Proton transport behaviour and molecular dynamics in the guanidinium triflate solid and its mixtures with triflic acid

Abstract

Knowledge of the proton transport behaviour in electrolyte materials is crucial for designing and developing novel solid electrolytes for electrochemical device applications such as fuel cells or batteries. In the present work, high proton conductivity (approximately 10⁻³ S cm⁻¹) was observed in the triflic acid (HTf) containing guanidinium triflate (GTf) composites. The proton transport mechanism in the composite was elucidated by comparing the diffusion coefficients obtained from NMR and conductivity measurements. Several orders of magnitude enhancement of conductivity is observed upon addition of HTf to the organic solid, and this appears to follow percolation behaviour with a percolation threshold of approximately 2% HTf. The data support a structural diffusion (or Grotthuss) mechanism of proton transport with a calculated Haven ratio significantly less than unity. ¹³C SUPER and ¹⁴N overtone NMR experiments were used to study the mobility and symmetry of the triflate anion and guanidinium cation respectively at a molecular level.

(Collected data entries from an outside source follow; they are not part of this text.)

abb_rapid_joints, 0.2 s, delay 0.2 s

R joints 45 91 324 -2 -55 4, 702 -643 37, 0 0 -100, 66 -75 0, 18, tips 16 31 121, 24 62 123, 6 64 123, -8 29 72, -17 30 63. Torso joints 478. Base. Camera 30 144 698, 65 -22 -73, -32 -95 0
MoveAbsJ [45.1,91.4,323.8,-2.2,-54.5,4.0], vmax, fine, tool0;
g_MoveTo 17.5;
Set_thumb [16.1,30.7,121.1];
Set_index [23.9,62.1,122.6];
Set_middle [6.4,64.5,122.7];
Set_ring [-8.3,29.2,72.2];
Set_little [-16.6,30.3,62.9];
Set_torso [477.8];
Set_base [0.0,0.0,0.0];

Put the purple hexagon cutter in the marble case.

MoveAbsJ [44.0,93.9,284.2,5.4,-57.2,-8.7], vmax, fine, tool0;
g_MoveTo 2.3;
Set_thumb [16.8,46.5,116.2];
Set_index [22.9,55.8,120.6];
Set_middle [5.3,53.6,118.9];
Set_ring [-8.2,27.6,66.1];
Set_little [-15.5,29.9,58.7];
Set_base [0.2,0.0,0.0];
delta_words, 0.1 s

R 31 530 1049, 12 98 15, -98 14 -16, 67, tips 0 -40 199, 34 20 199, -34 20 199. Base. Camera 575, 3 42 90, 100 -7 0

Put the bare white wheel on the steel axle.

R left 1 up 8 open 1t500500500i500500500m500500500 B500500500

The former experiment shows that the CF₃ group in the anion displays fast and isotropic motion at room temperature. In contrast to the high mobility of the anion group, the ¹⁴N overtone experiments indicate that the guanidinium cation is static in both the pure and the acid-containing GTf samples at room temperature. It is anticipated that these solid-state NMR techniques may be also applied to other organic solid state electrolyte materials to achieve a better understanding of their transport mechanisms and molecular dynamics.